Keterbatasan informasi dan peran aktif
pemerintah, terutama di daerah, membuat sponsor menjadi dewa penolong mereka.
Sponsor, yang seolah-olah kepanjangan tangan PPTKIS, berkeliaran mencari siapa
saja yang berminat bekerja ke luar negeri dengan janji gaji yang menggiurkan. Sponsor
mengantar calon TKI ke penampungan-penampungan PPTKIS dan meninggalkan mereka
di sana begitu menerima uang jasa dari pengusaha.
Sampai di sini, PPTKIS wajib membekali calon TKI
dengan pelatihan kompetensi minimal 200 jam dan bagi mereka yang sudah pernah
bekerja di luar negeri selama 100 jam. Kursus selama sekitar 21 hari tersebut
bertujuan meningkatkan kompetensi calon TKI terhadap bahasa, kondisi sosial,
dan hukum di negara tujuan.
Tetapi, dalam kasus Sumiati, kita mengetahui
proses ini tidak berjalan. Sumiati tidak bisa berbahasa Arab dan Inggris.

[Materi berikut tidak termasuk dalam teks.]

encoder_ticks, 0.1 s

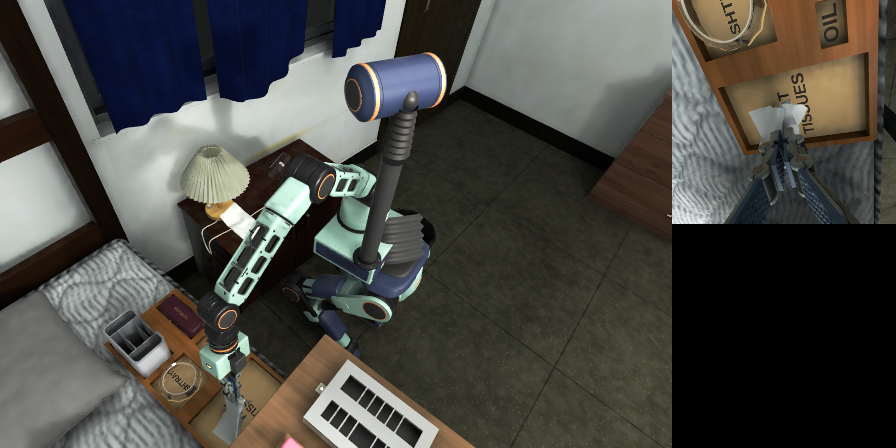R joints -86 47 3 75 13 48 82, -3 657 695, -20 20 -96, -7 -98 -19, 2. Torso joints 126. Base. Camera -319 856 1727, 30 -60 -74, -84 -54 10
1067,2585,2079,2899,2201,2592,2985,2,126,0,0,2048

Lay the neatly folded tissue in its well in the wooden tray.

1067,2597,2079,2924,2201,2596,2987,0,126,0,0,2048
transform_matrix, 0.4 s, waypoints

Faktor komunikasi yang membuatnya tidak mampu memahami permintaan atau
instruksi majikan. Oleh karena itu, Sumiati telah menjadi korban keserakahan
pengusaha penempatan dan birokrat yang tidak mampu menjalankan tugas. Bagaimana
mungkin Sumiati bisa tetap berangkat ke Madinah dengan prosedur resmi sementara
dia tidak memenuhi syarat pokok dalam kompetensi kerja?
Dalam hal ini, tentu kita tidak bisa menyalahkan
Sumiati. Dia hanya ingin bekerja agar bisa keluar dari kemiskinan. Sumiati bisa
saja merasa tertarik atas keberhasilan teman dan kerabatnya yang sukses
mendulang rezeki di luar negeri menjadi TKI.

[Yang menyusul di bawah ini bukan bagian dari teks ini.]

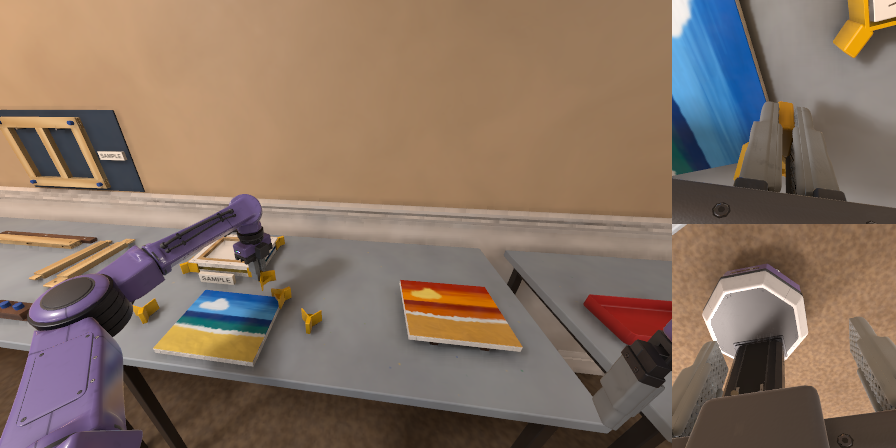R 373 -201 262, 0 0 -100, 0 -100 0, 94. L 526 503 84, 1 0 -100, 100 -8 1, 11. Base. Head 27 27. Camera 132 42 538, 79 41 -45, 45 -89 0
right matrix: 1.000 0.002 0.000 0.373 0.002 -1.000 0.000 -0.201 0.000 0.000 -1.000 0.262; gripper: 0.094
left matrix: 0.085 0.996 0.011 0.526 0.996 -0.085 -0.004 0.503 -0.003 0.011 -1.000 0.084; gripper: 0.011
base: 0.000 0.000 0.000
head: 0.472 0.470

Belum sebulan Muhaimin Iskandar menjabat Menteri
Tenaga Kerja dan Transmigrasi, dia meluncurkan program sertifikasi kompetensi
15.000 calon TKI tujuan Timur Tengah bekerja sama dengan asosiasi pengusaha
penempatan TKI.
Muhaimin juga merazia sejumlah tempat penampungan
calon TKI yang tidak layak dan menegaskan akan mencabut izin PPTKIS konsumen
sertifikat kompetensi kerja TKI asli tetapi palsu.

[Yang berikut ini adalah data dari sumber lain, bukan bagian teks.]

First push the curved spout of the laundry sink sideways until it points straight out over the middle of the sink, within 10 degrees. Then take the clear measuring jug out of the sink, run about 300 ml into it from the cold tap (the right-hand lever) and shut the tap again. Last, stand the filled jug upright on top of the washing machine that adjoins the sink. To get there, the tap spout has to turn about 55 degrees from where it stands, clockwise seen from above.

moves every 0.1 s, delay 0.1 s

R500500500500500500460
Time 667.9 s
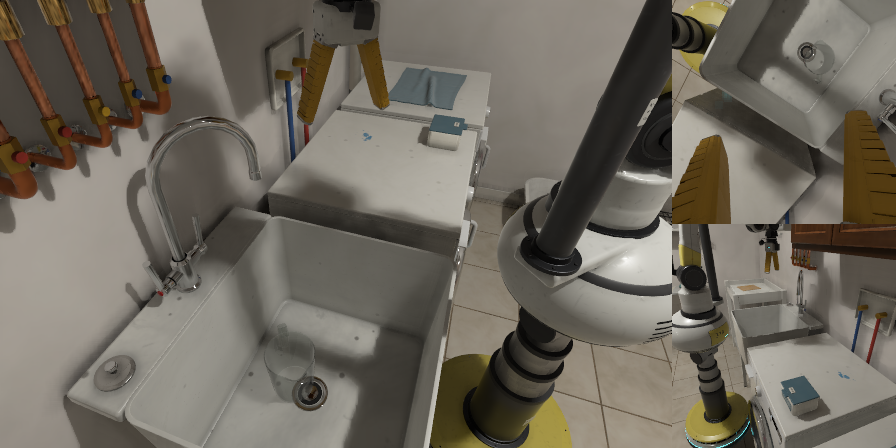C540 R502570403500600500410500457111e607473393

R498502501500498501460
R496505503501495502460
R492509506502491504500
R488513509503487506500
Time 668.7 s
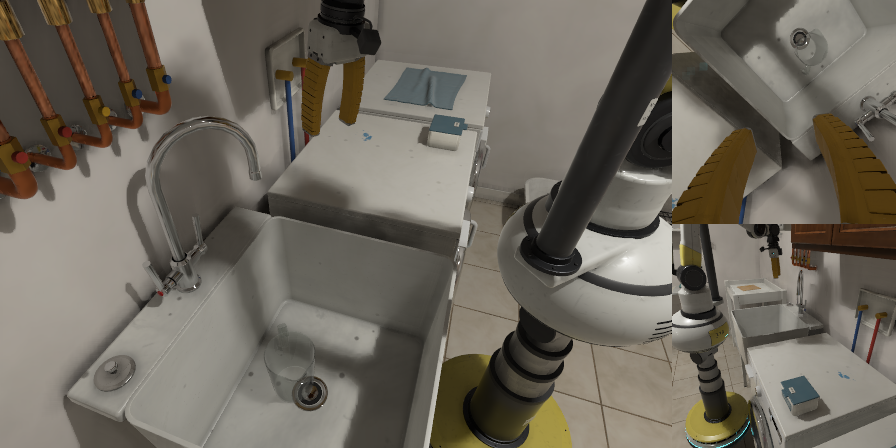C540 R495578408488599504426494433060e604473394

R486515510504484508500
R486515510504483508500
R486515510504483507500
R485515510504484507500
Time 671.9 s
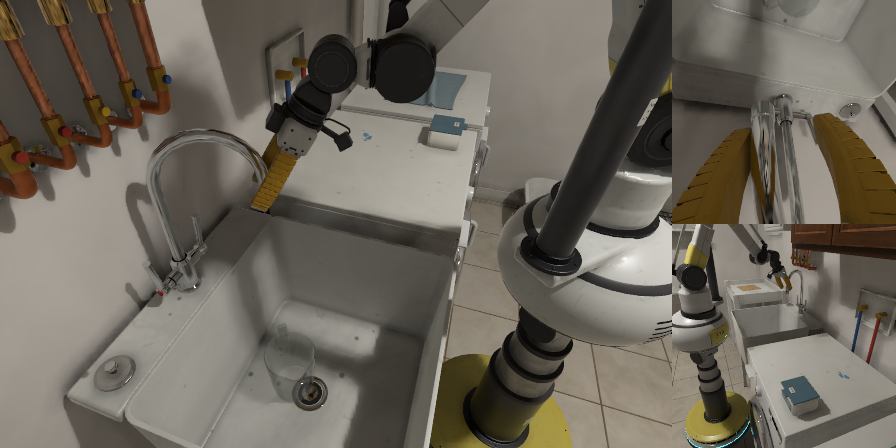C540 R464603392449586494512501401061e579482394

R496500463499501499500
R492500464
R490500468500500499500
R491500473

Disebut asli tetapi palsu (aspal) karena PPTKIS
mendapatkan sertifikat resmi itu tanpa menyertakan calon TKI dalam program
pelatihan kerja. Sertifikat aspal ini diperdagangkan dengan harga Rp 70.000 per
lembar.
Ketua Umum Himpunan Pengusaha Jasa Penempatan
Tenaga Kerja Indonesia Yunus M Yamani dan Sekretaris Jenderal Asosiasi
Perusahaan Jasa Penempatan Tenaga Kerja Indonesia Rusjdi Basalamah pernah
mempersoalkan hal ini.
Namun, pemerintah tidak kunjung menangani
sehingga praktik ilegal itu semakin meluas. Pengusaha yang serius menjalankan
aturan pemerintah menyertakan calon TKI dalam program pelatihan kerja berbiaya
Rp 1,1 juta per orang pun tergoda. Mereka telah kehilangan daya saing saat
pemerintah tak kunjung menindak perdagangan sertifikat aspal senilai Rp 70.000
per lembar tanpa proses pelatihan.
Menurut Direktur Eksekutif Migrant Care Anis
Hidayah, PPTKIS dan balai latihan kerja penerbit sertifikat kompetensi kerja
aspal bisa dipidana karena menggunakan dokumen resmi secara tidak sah.
Namun, Kemennakertrans dan BNP2TKI juga patut
diseret ke pengadilan karena turut meloloskan pemegang sertifikat aspal ke luar
negeri. Kelemahan pemerintah membenahi persoalan domestik turut melemahkan rasa
percaya diri diplomasi bilateral.
Saat ini, Indonesia menghentikan sementara
(moratorium) penempatan TKI sektor informal ke Malaysia sejak 26 Juni 2009,
Kuwait (1 September 2009), dan Jordania (30 Juli 2010). Moratorium ini berawal
dari keengganan pemerintah ketiga negara memenuhi permintaan Indonesia.
Kemampuan Presiden Susilo Bambang Yudhoyono dan pembantunya dalam hal
negosiasi, lobi, dan diplomasi sangat menentukan keberhasilan moratorium. Kalau
tidak, ya seperti sekarang. Kebijakan buruh migran Indonesia akan terus
berfluktuasi mengikuti kemauan negara tujuan dan penyiksaan TKI oleh majikan
tak lebih angka statistik semata. Semua demi aliran devisa.